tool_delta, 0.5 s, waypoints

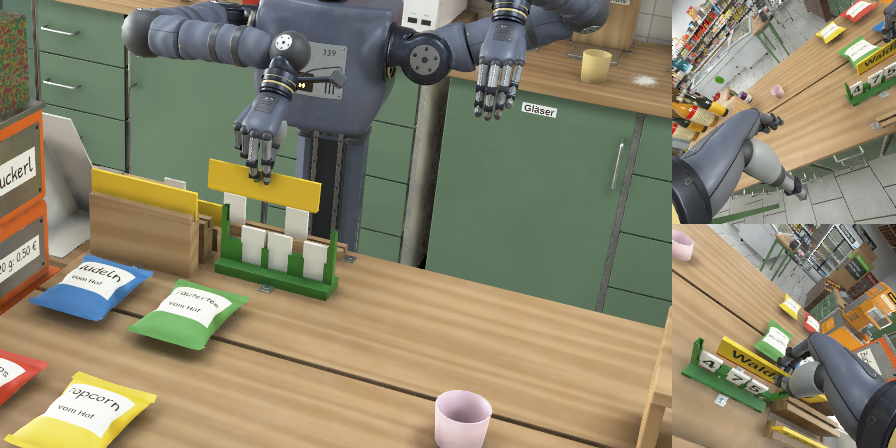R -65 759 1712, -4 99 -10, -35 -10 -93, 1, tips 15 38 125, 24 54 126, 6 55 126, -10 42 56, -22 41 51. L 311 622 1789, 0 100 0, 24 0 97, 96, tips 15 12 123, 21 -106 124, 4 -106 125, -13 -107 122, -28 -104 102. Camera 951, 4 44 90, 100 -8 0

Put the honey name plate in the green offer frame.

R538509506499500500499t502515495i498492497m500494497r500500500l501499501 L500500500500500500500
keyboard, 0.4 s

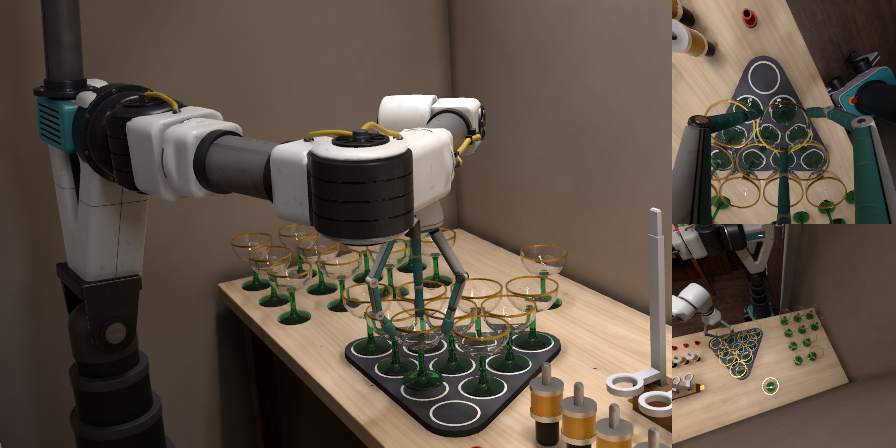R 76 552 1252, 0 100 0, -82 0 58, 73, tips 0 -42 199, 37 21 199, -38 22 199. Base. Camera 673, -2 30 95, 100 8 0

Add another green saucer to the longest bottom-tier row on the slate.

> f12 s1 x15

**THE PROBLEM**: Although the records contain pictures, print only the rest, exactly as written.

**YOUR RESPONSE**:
tool_delta, 0.5 s, waypoints

R -65 759 1712, -4 99 -10, -35 -10 -93, 1, tips 15 38 125, 24 54 126, 6 55 126, -10 42 56, -22 41 51. L 311 622 1789, 0 100 0, 24 0 97, 96, tips 15 12 123, 21 -106 124, 4 -106 125, -13 -107 122, -28 -104 102. Camera 951, 4 44 90, 100 -8 0

Put the honey name plate in the green offer frame.

R538509506499500500499t502515495i498492497m500494497r500500500l501499501 L500500500500500500500
keyboard, 0.4 s

R 76 552 1252, 0 100 0, -82 0 58, 73, tips 0 -42 199, 37 21 199, -38 22 199. Base. Camera 673, -2 30 95, 100 8 0

Add another green saucer to the longest bottom-tier row on the slate.

> f12 s1 x15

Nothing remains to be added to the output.